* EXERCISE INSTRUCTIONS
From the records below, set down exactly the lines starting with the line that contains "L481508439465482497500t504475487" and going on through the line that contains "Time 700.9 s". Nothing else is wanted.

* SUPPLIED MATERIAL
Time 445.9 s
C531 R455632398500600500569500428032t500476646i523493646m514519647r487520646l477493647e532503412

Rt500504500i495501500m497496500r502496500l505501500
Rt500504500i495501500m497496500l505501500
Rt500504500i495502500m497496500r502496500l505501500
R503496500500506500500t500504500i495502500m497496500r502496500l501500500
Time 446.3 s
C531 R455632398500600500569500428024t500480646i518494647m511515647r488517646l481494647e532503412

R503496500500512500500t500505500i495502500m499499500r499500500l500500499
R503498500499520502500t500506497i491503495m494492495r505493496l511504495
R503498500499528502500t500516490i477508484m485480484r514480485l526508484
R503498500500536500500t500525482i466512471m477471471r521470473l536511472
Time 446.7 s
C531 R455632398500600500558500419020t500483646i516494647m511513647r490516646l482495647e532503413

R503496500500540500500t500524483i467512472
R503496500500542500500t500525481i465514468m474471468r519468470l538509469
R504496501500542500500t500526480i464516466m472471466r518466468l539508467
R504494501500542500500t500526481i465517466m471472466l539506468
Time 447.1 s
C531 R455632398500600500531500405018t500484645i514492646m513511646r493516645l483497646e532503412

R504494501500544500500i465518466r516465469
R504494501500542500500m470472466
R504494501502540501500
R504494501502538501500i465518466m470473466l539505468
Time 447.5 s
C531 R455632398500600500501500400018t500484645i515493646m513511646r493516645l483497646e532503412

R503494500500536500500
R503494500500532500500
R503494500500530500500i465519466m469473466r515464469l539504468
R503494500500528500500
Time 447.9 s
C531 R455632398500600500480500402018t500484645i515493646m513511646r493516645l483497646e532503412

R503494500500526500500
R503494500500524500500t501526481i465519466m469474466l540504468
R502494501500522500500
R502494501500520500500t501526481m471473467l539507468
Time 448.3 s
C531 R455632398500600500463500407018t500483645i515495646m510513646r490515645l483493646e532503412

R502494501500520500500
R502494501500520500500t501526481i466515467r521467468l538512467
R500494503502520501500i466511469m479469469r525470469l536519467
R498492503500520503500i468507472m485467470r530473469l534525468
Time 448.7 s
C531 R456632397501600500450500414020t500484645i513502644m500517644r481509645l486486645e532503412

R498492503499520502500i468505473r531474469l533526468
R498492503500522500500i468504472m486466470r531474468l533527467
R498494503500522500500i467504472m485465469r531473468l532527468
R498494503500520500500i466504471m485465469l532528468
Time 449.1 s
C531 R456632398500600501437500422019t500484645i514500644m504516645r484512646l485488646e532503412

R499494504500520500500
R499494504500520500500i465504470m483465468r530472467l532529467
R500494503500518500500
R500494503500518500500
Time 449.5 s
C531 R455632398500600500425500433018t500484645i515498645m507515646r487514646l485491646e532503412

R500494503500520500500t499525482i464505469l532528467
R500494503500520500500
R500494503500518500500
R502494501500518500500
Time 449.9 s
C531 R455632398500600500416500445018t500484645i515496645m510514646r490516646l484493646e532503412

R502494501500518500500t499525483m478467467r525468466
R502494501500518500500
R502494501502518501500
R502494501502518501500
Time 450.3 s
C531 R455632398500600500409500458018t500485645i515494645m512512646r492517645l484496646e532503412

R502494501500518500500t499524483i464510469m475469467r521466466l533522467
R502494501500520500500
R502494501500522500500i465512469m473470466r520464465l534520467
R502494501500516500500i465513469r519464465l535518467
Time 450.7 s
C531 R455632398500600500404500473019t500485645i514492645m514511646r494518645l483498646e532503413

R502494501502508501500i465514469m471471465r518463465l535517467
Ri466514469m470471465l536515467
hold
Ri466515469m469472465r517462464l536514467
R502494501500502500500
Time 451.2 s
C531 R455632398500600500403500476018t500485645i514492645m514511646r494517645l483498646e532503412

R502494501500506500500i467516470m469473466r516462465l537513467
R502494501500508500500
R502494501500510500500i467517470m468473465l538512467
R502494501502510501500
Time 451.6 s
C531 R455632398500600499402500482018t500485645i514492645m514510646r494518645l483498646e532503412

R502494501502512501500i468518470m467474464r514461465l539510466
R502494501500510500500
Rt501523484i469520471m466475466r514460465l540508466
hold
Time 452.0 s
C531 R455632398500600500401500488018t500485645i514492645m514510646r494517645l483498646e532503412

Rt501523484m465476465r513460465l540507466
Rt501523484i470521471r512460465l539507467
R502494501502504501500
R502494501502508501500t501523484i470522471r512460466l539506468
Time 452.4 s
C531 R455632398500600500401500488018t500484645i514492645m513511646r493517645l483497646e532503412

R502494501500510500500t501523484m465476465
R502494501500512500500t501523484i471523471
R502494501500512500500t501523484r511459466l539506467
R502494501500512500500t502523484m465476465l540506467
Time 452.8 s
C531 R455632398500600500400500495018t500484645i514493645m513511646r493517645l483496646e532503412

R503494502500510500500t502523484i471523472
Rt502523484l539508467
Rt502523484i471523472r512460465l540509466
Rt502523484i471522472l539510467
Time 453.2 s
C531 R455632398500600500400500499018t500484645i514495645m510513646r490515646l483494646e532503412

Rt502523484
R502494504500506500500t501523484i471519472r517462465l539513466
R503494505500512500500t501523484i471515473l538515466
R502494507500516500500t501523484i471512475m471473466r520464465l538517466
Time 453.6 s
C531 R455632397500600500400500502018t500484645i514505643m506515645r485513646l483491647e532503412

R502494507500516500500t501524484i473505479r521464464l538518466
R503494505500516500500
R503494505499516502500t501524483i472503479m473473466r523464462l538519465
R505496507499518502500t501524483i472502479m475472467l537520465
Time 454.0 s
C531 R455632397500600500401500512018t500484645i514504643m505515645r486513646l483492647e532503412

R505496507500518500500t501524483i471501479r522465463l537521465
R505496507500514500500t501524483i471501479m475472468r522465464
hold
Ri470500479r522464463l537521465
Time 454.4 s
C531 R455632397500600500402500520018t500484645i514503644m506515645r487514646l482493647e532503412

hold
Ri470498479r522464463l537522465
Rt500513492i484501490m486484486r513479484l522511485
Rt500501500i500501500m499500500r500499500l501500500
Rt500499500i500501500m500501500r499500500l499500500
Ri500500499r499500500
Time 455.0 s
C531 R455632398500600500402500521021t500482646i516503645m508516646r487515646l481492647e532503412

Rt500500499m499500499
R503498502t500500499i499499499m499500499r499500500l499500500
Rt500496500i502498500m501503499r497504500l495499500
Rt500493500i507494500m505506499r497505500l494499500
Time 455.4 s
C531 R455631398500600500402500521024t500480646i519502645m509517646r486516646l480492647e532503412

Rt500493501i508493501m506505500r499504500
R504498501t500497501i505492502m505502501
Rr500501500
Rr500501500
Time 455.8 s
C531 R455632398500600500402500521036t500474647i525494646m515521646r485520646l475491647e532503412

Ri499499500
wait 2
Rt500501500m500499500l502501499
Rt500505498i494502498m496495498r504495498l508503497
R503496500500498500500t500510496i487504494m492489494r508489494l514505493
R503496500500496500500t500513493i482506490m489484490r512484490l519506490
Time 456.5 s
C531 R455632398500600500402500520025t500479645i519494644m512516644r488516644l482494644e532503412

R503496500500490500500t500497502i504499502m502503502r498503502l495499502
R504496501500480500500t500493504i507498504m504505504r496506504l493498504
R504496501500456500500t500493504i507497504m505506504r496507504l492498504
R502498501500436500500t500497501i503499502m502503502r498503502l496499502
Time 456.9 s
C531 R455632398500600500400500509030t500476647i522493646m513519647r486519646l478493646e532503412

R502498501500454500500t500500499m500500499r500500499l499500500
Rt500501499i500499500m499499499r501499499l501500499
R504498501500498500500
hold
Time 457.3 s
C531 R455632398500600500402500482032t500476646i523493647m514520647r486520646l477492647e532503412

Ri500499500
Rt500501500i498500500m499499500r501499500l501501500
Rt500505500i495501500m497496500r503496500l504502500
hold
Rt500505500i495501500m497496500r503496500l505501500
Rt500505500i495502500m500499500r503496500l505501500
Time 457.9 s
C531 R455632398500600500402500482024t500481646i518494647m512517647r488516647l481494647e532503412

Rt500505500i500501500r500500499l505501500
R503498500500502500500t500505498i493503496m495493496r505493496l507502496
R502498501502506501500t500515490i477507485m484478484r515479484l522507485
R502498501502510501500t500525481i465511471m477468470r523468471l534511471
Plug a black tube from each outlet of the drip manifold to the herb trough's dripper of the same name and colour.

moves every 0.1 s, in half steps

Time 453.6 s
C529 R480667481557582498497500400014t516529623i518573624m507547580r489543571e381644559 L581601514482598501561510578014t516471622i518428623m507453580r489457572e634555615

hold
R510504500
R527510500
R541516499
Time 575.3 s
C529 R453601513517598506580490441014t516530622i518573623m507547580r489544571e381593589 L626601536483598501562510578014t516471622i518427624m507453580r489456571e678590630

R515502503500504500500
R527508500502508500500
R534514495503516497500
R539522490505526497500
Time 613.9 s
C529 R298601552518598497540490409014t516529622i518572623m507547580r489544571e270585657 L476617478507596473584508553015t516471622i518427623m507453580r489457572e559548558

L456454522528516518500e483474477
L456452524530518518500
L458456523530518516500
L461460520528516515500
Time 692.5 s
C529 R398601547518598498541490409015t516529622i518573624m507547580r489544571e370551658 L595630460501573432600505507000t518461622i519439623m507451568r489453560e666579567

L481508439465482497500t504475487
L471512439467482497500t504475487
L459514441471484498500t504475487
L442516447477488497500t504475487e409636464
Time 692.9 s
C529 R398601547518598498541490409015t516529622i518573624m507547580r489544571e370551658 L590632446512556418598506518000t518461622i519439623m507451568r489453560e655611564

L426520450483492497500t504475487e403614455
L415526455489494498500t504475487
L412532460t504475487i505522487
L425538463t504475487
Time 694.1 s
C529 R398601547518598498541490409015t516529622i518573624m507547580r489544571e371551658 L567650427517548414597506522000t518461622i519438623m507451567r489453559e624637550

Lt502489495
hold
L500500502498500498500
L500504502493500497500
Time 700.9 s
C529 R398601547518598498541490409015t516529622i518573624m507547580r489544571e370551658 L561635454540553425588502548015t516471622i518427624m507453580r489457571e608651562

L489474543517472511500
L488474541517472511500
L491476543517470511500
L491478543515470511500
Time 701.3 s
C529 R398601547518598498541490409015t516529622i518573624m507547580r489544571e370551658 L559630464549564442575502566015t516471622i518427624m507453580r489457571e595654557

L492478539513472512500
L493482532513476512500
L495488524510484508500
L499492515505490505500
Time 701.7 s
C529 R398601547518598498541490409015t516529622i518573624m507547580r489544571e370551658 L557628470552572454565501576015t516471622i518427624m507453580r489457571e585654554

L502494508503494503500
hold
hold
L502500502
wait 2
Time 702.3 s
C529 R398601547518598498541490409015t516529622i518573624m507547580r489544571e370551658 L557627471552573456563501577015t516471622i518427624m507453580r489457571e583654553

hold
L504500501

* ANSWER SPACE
L481508439465482497500t504475487
L471512439467482497500t504475487
L459514441471484498500t504475487
L442516447477488497500t504475487e409636464
Time 692.9 s
C529 R398601547518598498541490409015t516529622i518573624m507547580r489544571e370551658 L590632446512556418598506518000t518461622i519439623m507451568r489453560e655611564

L426520450483492497500t504475487e403614455
L415526455489494498500t504475487
L412532460t504475487i505522487
L425538463t504475487
Time 694.1 s
C529 R398601547518598498541490409015t516529622i518573624m507547580r489544571e371551658 L567650427517548414597506522000t518461622i519438623m507451567r489453559e624637550

Lt502489495
hold
L500500502498500498500
L500504502493500497500
Time 700.9 s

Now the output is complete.